Ana Paula Tibério Smolka
Ex-aluna de Letras – Campus Rebouças

Quando eu tinha oito ou nove anos, meu pai nos levava, a mim e a meus irmãos, ao Estádio Bruno José Daniel para assistir aos jogos de futebol. Para quem não sabe, este é o estádio de Santo André, cidade onde nasci. Eu, meu irmão mais novo e meu pai torcíamos frenética e apaixonadamente pelo time até a mais completa rouquidão, aos gritos de "É Santo André, oba! É Santo André, oba!", nas arquibancadas do velho Brunão. Na verdade, apesar de ser uma criança tão tímida e franzina, que sempre falava baixo e não pronunciava sequer um palavrão, minha especialidade era xingar o juiz. Até os mais experientes torcedores ficavam boquiabertos, ouvindo tamanhas barbaridades na boca daquela delicada menininha. Minha irmã, que devia ter uns onze ou doze anos e sempre foi do contra, gostava de torcer pelos times que tinham jogadores bonitos, como o Grêmio, onde jogava o Renato Gaúcho: coisas de pré-adolescente, que, na época, eu ainda não entendia. Reflexo da incompreensão dos demais torcedores andreenses eram as dezenas de copos descartáveis, cheios de cascas de amendoim e água, que desabavam sobre nossas cabeças, por culpa dela.

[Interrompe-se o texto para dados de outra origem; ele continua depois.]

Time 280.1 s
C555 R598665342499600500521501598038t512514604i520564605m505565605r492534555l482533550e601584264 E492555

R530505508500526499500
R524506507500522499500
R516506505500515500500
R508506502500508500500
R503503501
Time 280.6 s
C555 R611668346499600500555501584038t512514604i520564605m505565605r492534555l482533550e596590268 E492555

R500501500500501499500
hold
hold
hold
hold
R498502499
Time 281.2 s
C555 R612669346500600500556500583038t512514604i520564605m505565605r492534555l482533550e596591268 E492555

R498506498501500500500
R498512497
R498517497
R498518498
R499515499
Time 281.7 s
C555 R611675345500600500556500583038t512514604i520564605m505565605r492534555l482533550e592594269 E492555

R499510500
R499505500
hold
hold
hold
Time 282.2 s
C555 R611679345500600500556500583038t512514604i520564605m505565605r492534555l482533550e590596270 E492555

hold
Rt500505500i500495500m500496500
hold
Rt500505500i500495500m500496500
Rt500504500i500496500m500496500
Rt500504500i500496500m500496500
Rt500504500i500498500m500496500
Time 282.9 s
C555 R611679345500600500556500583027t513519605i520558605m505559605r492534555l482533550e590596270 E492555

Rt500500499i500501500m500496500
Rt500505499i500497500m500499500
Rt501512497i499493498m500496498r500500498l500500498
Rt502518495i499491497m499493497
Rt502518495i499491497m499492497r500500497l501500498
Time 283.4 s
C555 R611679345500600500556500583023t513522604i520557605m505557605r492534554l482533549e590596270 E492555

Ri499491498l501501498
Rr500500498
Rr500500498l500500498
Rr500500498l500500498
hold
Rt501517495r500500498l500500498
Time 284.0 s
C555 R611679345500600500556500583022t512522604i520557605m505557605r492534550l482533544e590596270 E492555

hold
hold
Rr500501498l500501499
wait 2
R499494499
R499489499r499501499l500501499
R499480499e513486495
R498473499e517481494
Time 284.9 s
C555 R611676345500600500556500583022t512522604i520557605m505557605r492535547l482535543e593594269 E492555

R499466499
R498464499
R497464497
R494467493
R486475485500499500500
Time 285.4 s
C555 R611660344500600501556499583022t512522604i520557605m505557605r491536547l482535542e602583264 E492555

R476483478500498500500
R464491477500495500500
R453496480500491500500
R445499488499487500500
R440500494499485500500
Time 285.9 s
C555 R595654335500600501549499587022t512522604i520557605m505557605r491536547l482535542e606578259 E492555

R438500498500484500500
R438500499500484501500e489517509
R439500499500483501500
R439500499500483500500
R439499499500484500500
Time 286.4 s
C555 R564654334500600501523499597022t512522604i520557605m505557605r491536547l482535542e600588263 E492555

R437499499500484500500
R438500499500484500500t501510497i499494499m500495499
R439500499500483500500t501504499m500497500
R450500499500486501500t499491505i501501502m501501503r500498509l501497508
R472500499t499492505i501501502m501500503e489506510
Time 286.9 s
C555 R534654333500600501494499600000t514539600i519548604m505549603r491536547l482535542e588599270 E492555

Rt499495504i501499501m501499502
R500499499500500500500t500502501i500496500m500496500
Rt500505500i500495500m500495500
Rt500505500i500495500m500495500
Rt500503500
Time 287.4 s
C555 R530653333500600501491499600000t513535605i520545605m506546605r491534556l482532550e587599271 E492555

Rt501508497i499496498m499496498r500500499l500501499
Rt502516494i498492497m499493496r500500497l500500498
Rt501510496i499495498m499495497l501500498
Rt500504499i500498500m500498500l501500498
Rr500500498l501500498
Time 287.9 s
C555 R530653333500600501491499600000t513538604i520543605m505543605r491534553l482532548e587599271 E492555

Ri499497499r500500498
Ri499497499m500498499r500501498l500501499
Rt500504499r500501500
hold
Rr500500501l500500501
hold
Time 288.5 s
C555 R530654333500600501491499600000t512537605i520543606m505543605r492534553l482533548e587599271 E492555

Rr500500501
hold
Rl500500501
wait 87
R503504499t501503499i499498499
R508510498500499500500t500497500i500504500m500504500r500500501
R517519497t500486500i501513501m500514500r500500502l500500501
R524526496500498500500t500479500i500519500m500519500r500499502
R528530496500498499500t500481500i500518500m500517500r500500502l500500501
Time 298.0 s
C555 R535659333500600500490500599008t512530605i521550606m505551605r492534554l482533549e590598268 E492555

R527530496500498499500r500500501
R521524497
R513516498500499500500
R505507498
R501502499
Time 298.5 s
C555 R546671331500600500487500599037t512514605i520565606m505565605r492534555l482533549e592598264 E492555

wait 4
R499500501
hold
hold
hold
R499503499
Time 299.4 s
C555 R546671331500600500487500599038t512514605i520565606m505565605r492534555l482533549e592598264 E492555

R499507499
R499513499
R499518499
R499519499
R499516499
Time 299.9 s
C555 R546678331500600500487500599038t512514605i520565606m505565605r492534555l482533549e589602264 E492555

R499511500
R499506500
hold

Qual não é minha surpresa ao ver que, depois de tanta torcida e de tantos anos, o time da cidade, o Santo André, seria o campeão da Copa do Brasil. Essa vitória justamente sobre o Flamengo (olha a rixa paulistas x cariocas aí!...), no dia 30 de junho, despertou recordações deliciosas da minha infância. Apesar de achar que meu pai ficará furioso, eu vou contar uma das minhas preferidas, vou arriscar: assistíamos a um jogo, não me lembro contra quem – eu, meu irmão e meu pai. Gritávamos desesperadamente o nosso já citado e, reconheço, ridículo, grito de guerra andreense, quando, de repente, ZUM! Algo passa voando na minha frente e cai em algum lugar, entre os torcedores. Meu pai, com a mão na boca, olhando para baixo e empurrando as pessoas, procurava afobado alguma coisa. Ele dizia o que procurava, mas o som era abafado pela mão que lhe tapava a boca e pelos gritos da torcida. Foi quando ele olhou para mim, tirou a mão da boca e disse: "Minha dentadura! Caiu no ralo!" Eu e meu irmão nos contorcíamos de rir, olhando para o chão e para a boca desdentada. Alguns desconhecidos, solidários com a tragédia particular de meu pai, tentavam, com toda a força, retirar a grade que cobria o ralo, o que era bastante difícil.

Pelo que me lembro, conseguiram "pescar" a dentadura com um palito de churrasco. O mais engraçado foi a cara satisfeita do meu pai, pegando sua dentadura, colocando novamente na boca, abrindo um enorme e satisfeito sorriso e recomeçando, um pouco mais cauteloso: "É Santo André, oba!". Que nojo!

Em nome dos velhos tempos de fiel torcedora, dedico este texto ao Santo André e o parabenizo pelo título conquistado. "Conquistado" não é a palavra correta, já que foi praticamente arrancado das mãos dos flamenguistas, que já consideravam o título ganho. Parafraseando, com algumas alterações, nosso querido Vinícius de Moraes: os cariocas que me perdoem, mas em matéria de futebol, ser paulista é fundamental.